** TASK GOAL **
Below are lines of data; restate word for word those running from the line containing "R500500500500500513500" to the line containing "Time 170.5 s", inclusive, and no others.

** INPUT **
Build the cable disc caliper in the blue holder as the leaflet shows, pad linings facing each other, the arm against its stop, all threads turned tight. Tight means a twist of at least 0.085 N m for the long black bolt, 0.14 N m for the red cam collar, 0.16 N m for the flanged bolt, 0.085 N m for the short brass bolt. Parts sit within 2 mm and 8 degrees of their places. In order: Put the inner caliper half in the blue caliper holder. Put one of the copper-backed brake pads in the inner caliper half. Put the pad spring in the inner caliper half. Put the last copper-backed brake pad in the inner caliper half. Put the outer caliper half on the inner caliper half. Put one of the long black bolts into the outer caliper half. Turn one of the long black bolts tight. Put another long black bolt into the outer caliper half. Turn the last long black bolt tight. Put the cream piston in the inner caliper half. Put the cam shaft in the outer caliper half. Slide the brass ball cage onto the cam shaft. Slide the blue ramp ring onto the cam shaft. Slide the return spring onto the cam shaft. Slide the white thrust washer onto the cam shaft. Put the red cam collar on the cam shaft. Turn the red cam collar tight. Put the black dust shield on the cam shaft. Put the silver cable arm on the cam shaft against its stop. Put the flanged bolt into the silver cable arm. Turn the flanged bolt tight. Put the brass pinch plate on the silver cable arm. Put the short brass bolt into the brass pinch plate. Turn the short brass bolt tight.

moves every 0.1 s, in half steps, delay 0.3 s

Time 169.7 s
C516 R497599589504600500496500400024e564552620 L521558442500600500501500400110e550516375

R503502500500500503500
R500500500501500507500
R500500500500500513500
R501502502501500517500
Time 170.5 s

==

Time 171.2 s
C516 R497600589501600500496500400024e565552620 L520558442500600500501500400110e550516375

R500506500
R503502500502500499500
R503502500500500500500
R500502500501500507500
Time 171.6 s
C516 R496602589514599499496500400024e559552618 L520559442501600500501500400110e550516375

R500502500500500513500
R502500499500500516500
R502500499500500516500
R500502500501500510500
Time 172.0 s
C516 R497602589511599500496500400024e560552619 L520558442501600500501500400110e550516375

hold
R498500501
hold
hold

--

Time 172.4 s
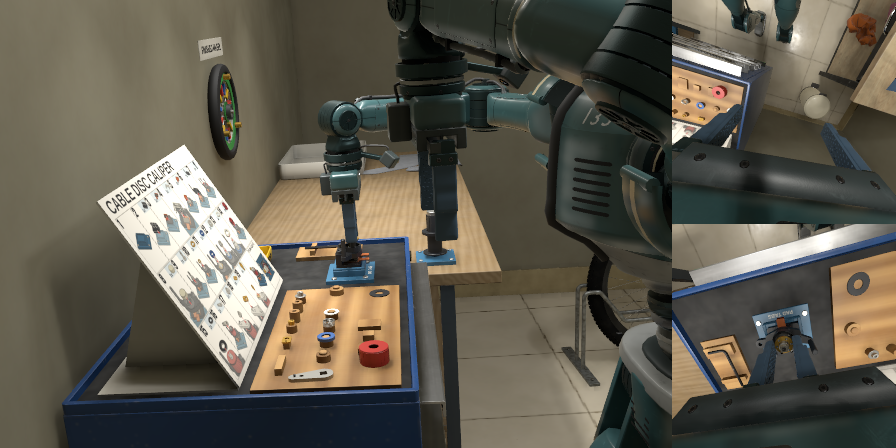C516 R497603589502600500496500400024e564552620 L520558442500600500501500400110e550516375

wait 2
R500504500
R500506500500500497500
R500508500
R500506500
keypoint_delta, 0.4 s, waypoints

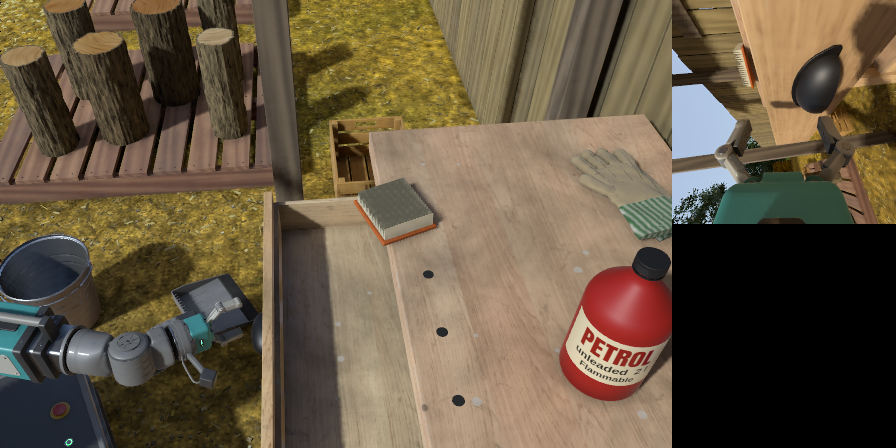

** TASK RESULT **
R500500500500500513500
R501502502501500517500
Time 170.5 s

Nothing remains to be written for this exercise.